如果 index 小於 1 ,則程式要輸出 "Before Grade 1"
。
如何測試你的程式碼
試著用以下的文字來測試你的程式,
確認你有看到指定的閱讀年級。小心只有複製文字,不要複製到額外的空白。
- One fish. Two fish. Red fish. Blue fish. (Before Grade 1)
- Would you like them here or there? I would not like them here or there. I would not like them anywhere. (Grade 2) Congratulations! Today is your day. You're off to Great Places! You're off and away! (Grade 3)
- Harry Potter was a highly unusual boy in many ways. For one thing, he hated the summer holidays more than any other time of year. For another, he really wanted to do his homework, but was forced to do it in secret, in the dead of the night. And he also happened to be a wizard. (Grade 5)

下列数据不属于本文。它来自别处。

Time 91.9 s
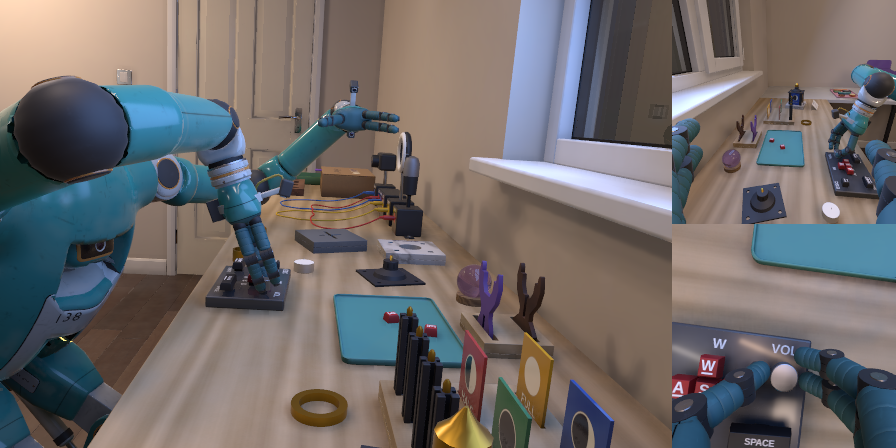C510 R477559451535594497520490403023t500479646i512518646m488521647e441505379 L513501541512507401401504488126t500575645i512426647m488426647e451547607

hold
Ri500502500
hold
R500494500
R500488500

- In my younger and more vulnerable years my father gave me some advice that I've been turning over in my mind ever since. (Grade 7)
- Alice was beginning to get very tired of sitting by her sister on the bank, and of having nothing to do: once or twice she had peeped into the book her sister was reading, but it had no pictures or conversations in it, "and what is the use of a book," thought Alice "without pictures or conversation?" (Grade 8)

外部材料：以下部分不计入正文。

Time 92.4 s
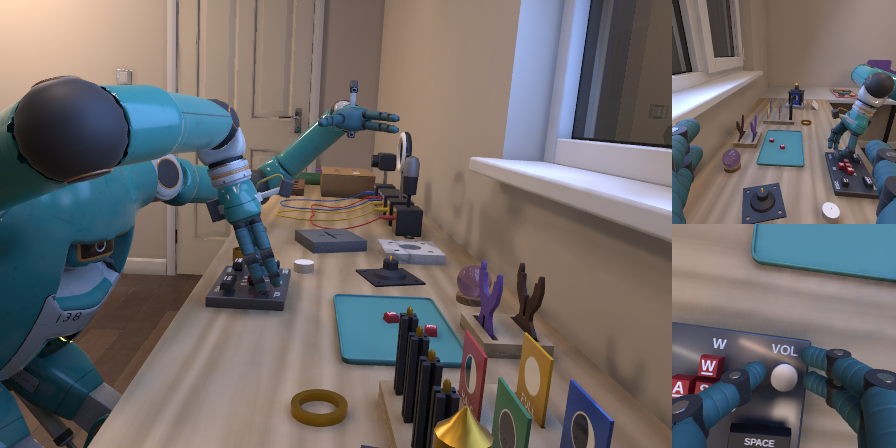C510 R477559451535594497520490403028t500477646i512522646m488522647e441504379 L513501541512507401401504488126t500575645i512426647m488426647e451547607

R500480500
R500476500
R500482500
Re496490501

- When he was nearly thirteen, my brother Jem got his arm badly broken at the elbow. When it healed, and Jem's fears of never being able to play football were assuaged, he was seldom self-conscious about his injury. His left arm was somewhat shorter than his right; when he stood or walked, the back of his hand was at right angles to his body, his thumb parallel to his thigh. (Grade 8)
- There are more things in Heaven and Earth, Horatio, than are dreamt of in your philosophy. (Grade 9)
- It was a bright cold day in April, and the clocks were striking thirteen. Winston Smith, his chin nuzzled into his breast in an effort to escape the vile wind, slipped quickly through the glass doors of Victory Mansions, though not quickly enough to prevent a swirl of gritty dust from entering along with him. (Grade 10)
- A large class of computational problems involve the determination of properties of graphs, digraphs, integers, arrays of integers, finite families of finite sets, boolean formulas and elements of other countable domains. (Grade 16+)